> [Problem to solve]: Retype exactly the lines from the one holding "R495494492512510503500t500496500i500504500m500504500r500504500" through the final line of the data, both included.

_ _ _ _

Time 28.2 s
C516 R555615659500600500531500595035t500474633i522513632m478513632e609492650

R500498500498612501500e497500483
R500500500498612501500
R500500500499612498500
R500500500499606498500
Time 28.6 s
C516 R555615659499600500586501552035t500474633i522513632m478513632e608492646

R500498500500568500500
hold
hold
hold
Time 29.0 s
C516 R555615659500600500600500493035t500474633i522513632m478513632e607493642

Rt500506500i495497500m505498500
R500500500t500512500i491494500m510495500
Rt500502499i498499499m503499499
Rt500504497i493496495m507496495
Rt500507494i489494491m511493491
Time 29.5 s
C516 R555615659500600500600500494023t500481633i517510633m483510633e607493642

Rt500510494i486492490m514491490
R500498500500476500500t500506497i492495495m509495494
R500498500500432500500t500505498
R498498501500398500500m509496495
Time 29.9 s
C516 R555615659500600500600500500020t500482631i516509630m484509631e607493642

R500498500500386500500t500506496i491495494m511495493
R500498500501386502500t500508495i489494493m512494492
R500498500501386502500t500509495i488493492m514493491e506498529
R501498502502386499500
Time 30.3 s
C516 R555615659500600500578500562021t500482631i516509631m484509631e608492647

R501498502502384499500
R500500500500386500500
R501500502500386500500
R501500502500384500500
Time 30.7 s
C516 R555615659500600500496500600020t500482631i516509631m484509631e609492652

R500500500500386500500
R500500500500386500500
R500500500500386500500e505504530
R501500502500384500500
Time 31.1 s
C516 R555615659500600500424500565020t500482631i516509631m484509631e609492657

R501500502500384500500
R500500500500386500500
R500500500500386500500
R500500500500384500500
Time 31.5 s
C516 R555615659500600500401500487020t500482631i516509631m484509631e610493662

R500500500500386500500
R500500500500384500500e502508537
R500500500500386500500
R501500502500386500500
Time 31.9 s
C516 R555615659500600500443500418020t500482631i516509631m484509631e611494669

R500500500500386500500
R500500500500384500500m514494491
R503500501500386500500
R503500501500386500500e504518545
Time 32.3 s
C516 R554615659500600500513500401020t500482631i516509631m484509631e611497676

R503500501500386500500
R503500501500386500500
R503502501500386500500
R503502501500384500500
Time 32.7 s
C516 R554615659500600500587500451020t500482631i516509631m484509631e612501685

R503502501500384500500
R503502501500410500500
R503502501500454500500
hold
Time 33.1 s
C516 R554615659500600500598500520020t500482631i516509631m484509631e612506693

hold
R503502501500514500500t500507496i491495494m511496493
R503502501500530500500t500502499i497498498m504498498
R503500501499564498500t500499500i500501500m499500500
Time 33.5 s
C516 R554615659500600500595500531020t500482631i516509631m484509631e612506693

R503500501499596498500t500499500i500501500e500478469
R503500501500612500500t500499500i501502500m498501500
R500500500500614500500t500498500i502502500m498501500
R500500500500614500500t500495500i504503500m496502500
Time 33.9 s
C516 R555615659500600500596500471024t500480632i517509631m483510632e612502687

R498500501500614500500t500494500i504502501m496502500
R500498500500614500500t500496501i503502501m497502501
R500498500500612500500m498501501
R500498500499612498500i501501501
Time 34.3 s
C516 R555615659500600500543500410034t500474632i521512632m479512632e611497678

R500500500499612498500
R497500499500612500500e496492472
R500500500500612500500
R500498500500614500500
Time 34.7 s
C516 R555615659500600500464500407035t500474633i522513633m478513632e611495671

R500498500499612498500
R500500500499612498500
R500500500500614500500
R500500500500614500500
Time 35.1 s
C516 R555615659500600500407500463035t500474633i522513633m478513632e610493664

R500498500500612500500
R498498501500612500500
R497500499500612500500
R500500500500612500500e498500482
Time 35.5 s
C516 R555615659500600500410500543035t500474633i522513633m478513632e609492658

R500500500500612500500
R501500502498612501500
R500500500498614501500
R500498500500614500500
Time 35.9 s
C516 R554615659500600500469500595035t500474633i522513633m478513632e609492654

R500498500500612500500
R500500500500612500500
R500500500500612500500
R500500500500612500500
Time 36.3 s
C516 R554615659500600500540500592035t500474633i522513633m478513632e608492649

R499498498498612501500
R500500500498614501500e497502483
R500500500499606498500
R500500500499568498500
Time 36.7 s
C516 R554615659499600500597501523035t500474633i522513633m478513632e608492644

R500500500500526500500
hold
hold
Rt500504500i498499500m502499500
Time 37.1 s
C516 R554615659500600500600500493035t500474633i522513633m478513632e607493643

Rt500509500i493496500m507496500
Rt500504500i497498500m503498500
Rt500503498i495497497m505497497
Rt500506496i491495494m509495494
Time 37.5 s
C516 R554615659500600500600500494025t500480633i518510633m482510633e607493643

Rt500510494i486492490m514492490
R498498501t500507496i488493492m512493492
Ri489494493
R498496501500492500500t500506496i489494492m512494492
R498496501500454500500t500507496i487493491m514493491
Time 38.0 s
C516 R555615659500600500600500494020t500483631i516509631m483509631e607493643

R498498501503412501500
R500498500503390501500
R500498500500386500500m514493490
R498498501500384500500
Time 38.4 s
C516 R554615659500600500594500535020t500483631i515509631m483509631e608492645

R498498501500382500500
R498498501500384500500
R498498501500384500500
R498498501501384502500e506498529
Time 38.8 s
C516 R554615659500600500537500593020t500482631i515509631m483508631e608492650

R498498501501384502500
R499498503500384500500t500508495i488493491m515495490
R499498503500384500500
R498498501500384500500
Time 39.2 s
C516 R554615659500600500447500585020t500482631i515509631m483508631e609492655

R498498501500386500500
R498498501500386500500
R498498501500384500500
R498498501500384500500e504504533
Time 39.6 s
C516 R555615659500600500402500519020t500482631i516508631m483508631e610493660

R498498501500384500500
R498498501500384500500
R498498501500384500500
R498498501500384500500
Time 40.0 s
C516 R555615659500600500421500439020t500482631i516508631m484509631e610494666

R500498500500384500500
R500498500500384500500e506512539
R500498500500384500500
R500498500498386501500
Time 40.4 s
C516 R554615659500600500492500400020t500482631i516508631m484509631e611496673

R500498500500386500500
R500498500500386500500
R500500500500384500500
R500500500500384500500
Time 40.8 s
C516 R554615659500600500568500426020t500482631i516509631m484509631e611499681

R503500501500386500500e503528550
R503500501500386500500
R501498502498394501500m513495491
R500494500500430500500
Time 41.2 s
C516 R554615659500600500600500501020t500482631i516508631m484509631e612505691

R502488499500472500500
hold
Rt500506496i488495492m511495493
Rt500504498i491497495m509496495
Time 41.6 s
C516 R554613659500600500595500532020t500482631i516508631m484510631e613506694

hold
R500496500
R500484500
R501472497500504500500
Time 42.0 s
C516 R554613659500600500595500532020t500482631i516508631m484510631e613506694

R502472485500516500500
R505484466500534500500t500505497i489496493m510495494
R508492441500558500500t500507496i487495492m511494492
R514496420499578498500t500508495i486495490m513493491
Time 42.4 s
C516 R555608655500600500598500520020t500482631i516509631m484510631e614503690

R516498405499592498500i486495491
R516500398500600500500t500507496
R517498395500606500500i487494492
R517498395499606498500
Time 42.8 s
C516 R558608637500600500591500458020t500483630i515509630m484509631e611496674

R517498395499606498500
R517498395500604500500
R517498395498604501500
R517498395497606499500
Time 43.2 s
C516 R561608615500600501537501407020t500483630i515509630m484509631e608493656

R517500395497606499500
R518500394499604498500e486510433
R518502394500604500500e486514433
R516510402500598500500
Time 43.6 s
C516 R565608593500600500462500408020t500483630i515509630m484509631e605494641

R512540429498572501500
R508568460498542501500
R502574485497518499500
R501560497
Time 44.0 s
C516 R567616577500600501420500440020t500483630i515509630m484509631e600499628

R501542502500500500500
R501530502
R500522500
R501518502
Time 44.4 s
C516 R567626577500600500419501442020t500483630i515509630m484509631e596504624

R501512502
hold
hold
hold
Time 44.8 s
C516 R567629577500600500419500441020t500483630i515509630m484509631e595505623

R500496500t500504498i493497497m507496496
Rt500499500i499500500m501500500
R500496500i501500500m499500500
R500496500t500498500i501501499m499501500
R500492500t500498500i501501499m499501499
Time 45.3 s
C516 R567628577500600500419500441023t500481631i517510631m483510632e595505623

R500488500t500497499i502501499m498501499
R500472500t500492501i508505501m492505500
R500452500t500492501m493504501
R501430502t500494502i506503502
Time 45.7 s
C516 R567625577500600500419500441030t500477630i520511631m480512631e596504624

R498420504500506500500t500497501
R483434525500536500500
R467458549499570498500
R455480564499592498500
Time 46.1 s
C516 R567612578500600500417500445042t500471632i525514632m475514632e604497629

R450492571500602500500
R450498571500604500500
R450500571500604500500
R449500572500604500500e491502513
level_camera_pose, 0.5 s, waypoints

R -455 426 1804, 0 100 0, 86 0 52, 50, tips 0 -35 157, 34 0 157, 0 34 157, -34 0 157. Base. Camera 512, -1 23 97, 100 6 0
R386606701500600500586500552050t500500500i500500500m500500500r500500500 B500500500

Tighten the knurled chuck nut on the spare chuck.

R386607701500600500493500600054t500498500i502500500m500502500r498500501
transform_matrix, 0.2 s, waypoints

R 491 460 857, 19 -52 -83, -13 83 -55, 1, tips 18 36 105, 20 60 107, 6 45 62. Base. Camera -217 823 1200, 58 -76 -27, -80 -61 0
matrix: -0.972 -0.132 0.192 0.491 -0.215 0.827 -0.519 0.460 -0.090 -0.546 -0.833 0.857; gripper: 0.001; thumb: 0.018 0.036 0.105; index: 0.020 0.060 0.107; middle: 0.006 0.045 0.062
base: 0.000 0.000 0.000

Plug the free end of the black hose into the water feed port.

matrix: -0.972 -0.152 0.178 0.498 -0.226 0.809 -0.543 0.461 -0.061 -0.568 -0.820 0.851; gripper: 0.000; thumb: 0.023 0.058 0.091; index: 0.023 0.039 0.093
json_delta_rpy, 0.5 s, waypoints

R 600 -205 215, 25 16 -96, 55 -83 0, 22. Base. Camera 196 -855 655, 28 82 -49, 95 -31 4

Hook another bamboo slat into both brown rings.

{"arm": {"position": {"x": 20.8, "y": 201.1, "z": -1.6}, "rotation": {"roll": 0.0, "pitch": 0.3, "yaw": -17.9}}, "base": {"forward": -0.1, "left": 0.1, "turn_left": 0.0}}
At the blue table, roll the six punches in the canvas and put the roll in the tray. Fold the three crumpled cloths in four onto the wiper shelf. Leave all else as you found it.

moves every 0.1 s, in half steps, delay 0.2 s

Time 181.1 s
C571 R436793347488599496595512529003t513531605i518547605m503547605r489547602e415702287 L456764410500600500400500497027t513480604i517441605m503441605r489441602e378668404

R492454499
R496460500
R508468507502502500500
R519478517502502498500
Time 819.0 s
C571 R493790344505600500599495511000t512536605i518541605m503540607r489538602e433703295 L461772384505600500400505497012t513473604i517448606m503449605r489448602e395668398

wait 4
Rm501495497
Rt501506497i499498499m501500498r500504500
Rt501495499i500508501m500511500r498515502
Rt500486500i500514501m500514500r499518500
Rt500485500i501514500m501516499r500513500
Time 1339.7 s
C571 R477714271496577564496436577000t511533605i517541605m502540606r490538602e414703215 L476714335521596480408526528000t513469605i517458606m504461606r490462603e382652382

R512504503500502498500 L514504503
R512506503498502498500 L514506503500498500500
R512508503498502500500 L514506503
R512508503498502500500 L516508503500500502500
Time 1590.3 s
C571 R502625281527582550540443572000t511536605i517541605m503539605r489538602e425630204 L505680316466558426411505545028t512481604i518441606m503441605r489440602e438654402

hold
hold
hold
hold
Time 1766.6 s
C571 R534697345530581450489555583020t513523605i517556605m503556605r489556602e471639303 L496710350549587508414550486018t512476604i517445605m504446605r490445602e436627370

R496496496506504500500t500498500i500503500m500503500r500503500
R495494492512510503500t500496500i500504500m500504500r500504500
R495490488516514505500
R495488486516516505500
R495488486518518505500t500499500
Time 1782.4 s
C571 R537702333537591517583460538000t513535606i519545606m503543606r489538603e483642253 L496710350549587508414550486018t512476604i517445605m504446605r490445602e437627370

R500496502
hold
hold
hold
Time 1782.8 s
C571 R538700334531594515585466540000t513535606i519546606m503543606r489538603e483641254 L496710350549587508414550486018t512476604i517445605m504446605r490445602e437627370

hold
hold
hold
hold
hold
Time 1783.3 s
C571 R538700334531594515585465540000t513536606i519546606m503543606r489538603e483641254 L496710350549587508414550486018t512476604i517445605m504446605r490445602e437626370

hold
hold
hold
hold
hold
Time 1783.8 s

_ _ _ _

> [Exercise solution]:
R495494492512510503500t500496500i500504500m500504500r500504500
R495490488516514505500
R495488486516516505500
R495488486518518505500t500499500
Time 1782.4 s
C571 R537702333537591517583460538000t513535606i519545606m503543606r489538603e483642253 L496710350549587508414550486018t512476604i517445605m504446605r490445602e437627370

R500496502
hold
hold
hold
Time 1782.8 s
C571 R538700334531594515585466540000t513535606i519546606m503543606r489538603e483641254 L496710350549587508414550486018t512476604i517445605m504446605r490445602e437627370

hold
hold
hold
hold
hold
Time 1783.3 s
C571 R538700334531594515585465540000t513536606i519546606m503543606r489538603e483641254 L496710350549587508414550486018t512476604i517445605m504446605r490445602e437626370

hold
hold
hold
hold
hold
Time 1783.8 s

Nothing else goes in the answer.